Autores principais:Ferreira, Marina Colaço
Assunto:Veículos aéreos não tripulados Problemas de roteamento dinâmico de veículos Problemas dinâmicos de Job Shop Regras de sequenciamento Simulação Teses de mestrado - 2015
Ano:2015
País:Portugal
Tipo de documento:dissertação de mestrado
Tipo de acesso:acesso aberto
Instituição associada:Universidade de Lisboa
Idioma:português
Origem:Repositório da Universidade de Lisboa
Descrição
Resumo:A utilização de Veículos Aéreos Não Tripulados (VANTs) em operações militares e civis tem aumentado significativamente comparada com os meios tripulados, em virtude da sua facilidade e versatilidade de emprego, baixos custos de operação e manutenção e redução do risco para a vida humana.

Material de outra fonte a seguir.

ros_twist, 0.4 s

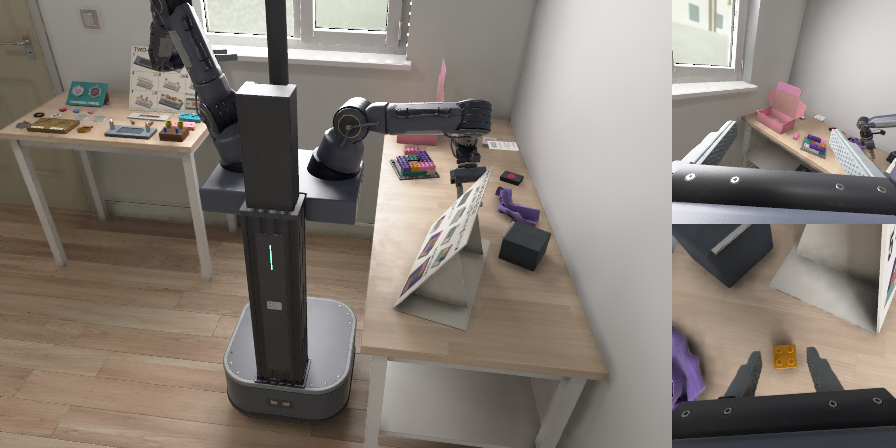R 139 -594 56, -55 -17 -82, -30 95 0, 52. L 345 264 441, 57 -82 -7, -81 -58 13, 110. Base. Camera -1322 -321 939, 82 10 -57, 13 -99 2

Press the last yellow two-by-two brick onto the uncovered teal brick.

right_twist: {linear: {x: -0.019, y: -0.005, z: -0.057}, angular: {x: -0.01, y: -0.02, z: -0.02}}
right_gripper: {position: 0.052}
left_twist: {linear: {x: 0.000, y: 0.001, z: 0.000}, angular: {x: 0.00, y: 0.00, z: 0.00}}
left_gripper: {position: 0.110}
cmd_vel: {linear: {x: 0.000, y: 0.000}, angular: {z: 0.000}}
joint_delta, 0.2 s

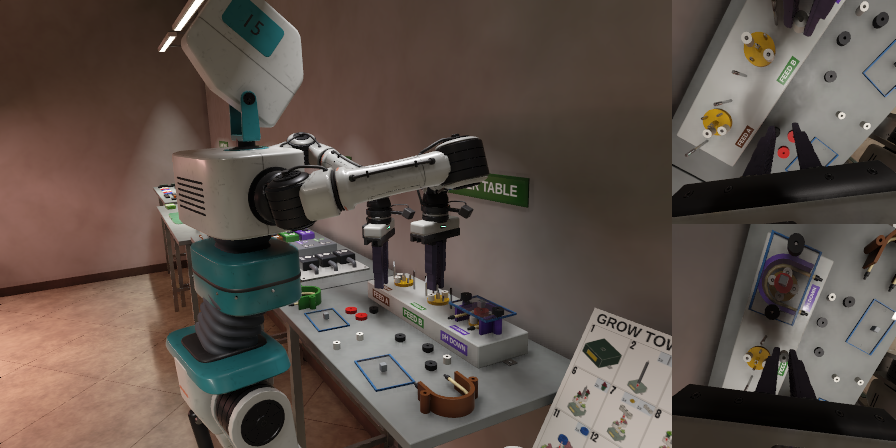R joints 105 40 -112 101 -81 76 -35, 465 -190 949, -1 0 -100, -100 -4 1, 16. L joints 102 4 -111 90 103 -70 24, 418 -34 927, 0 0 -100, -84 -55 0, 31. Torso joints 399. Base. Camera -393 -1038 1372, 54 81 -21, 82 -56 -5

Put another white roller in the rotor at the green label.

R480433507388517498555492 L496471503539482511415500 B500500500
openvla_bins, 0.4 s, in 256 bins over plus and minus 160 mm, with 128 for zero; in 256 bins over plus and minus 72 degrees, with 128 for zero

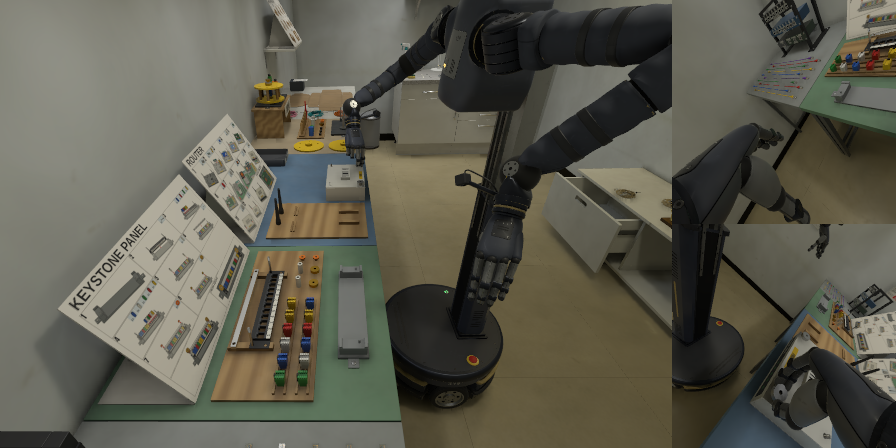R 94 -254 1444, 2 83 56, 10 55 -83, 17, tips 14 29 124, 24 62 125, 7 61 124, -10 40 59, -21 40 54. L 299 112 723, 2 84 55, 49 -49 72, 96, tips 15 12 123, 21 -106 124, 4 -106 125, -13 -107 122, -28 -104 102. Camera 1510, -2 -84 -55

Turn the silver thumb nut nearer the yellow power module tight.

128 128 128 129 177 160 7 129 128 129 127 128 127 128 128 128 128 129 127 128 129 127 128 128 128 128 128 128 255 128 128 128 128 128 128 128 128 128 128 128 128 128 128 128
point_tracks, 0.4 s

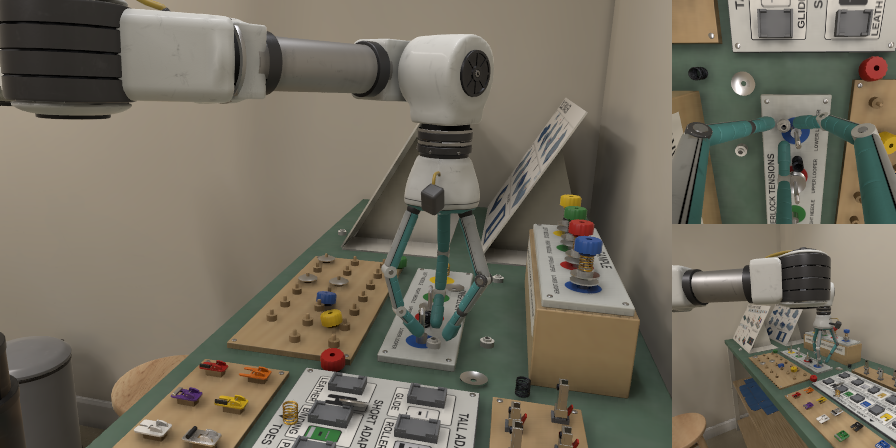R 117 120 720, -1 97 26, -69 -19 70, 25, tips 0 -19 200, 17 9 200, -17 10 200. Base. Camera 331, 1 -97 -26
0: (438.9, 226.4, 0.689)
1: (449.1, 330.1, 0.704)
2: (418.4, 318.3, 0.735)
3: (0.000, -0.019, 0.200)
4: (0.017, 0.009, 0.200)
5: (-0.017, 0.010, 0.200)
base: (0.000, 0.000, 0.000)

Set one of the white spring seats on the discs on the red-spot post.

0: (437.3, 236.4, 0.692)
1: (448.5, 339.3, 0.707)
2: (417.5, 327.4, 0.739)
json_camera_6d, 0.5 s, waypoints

A Marinha Portuguesa iniciou a integração destes meios como complemento dos atuais meios de vigilância, permitindo aumentar a sua capacidade de resposta em diferentes tipos de missões, nomeadamente na área de surveillance onde se destacam: missões de busca e salvamento; patrulha de área; monitorização e seguimento de navios ou embarcações com comportamento suspeito; monitorização e proteção de corredores de tráfego marítimo; segurança de portos; controlo da poluição; controlo da imigração e pesca ilegais; entre outras. Pretendendo dar um contributo na otimização da utilização destes meios, o presente trabalho baseou-se fundamentalmente nas missões de patrulha de área, onde um VANT opera com limites espaciais bem definidos. Ao longo do tempo, surgem vários alvos com movimento próprio, que acabarão por ultrapassar os limites da área de operações, impedindo a continuação ou mesmo o início da sua monitorização. Sendo importante que a monitorização dos alvos seja feita dentro da área de operações, é necessário determinar os que são considerados de maior importância e ordená-los segundo uma regra de prioridade. Por simulação, foram testadas cinco regras de prioridade em oito instâncias diferentes do problema, num total de mil alvos cada, sendo parâmetros diferenciadores de cada instância: a taxa de chegadas de novos alvos à área, a sua velocidade e a duração de processamento necessária. Verificou-se que a distância ao ponto de interseção com o alvo e a duração de processamento, associados ao grau de importância atribuído, são atributos determinantes na ordenação. Foram obtidos bons resultados com regras de prioridade que têm estes atributos em consideração, quando comparadas com outras regras de prioridade mais simples e comuns na literatura, em particular quando a taxa de chegadas de novos alvos à área de operações é elevada.